LLUVIAS DEFINEN ÉXITO DE UN GOBIERNO
Ramón Verduzco, líder de las Comunidades Agrarias y la CNC reconoce cómo, incluso en la política, la falta de lluvia puede definir el destino de un gobierno.
“Cuando Francisco Merino Rábago era secretario de Agricultura eran años lluviosos; Óscar Ramírez Mijares, de la CNC en Coahuila, le dijo ‘Paco, tú vas a pasar a ser el mejor secretario de Agricultura del país porque son años lluviosos y vas a ser el mejor’, y así ocurrió, Merino aún es recordado por ello”.
Roberto Ruiz Silva, delegado de Sagarpa, señala que además de los recursos disponibles hay que tomar otras acciones, como establecer cultivos que no requieran tanta agua y eficientar las tecnologías de riego, ya que resulta impensable que en un estado árido como Coahuila, de la superficie de riego en el estado, apenas 10 o 12% está tecnificada y mucha de ella, como el agua rodada, sea la que más desperdicio ocasiona.

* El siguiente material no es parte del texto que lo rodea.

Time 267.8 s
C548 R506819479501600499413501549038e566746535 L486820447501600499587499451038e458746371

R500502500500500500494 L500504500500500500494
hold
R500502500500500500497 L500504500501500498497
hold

Arnoldo Martínez Cano, secretario técnico de Fomento Agropecuario, refiere que además hay que orientar a los productores con propuestas, incluso para vender el ganado antes de que este muera, diversifiquen sus actividades y fomentar el uso de silos y las cosechas de temporal, que les permite guardar el forraje para cuando no hay suficiente.
NO SE PRODUCE NI PARA COMER
Ramón Verduzco de la CNC señala que la urgencia de acciones llega a grado tal que se está en el punto donde el país ya no produce ni para comer. “Ahora somos 107 millones de habitantes, cuando producíamos para comer y exportar éramos 70 millones y ahora ya no producimos ni para comer ni para exportar. Las áreas ejidales son fraccionamientos; en lugar de maíz se siembran casas de interés social y no hemos pensado en que tenemos que comer”.

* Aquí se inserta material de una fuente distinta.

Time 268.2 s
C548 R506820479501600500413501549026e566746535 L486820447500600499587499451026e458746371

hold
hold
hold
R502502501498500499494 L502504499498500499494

“En Estados Unidos se dedican a la producción, no usan los terrenos para poner fábricas. Piensan ‘mejor vete a México, al cabo a aquellos cabrones aquí les damos de comer, aquí nos compran’”.
Jorge Méndez González insiste: “Se está generando la información, falta acercamiento, deben hacerse exposiciones con ganaderos y agricultores y no perder de vista que lo crítico viene en los próximos años, los pronósticos de cambio climático son alarmantes, en cien años –advierte– esto será un desierto completamente”.